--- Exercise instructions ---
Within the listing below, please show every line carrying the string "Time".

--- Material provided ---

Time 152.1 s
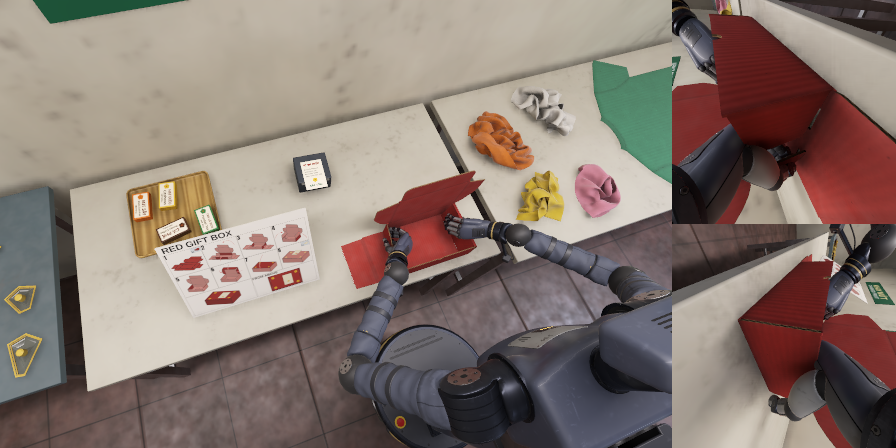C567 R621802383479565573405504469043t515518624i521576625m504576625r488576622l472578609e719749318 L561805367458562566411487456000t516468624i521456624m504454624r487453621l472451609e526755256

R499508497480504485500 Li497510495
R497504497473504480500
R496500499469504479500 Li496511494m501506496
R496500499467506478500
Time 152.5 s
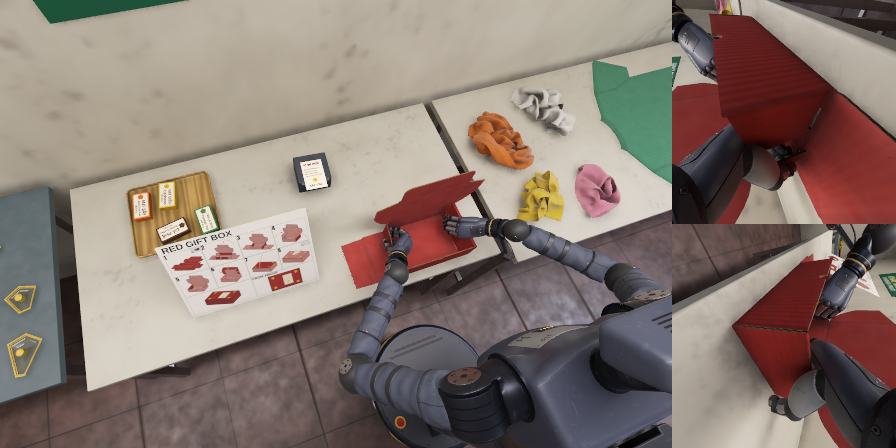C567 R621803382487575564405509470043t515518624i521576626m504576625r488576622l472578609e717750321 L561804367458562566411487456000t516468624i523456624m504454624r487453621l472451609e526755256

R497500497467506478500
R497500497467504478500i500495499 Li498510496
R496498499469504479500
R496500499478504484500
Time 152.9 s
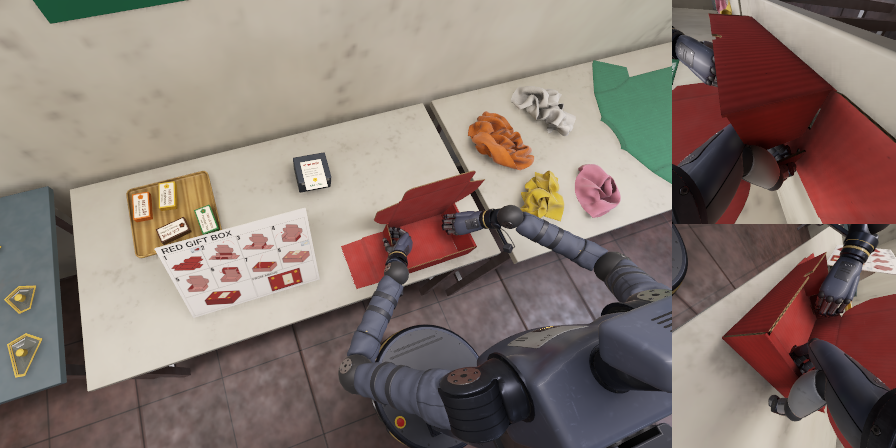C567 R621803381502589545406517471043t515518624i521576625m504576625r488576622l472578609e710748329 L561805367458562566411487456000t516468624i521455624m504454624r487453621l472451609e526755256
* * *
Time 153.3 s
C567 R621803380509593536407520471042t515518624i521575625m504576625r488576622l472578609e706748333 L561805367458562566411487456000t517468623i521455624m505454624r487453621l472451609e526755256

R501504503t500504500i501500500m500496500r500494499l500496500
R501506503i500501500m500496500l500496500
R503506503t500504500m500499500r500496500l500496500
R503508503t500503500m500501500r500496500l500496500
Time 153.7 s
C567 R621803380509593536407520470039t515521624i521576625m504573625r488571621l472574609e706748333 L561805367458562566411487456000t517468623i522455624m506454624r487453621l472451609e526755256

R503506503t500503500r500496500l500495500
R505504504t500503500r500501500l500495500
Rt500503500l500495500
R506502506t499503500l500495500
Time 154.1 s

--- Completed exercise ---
Time 152.1 s
Time 152.5 s
Time 152.9 s
Time 153.3 s
Time 153.7 s
Time 154.1 s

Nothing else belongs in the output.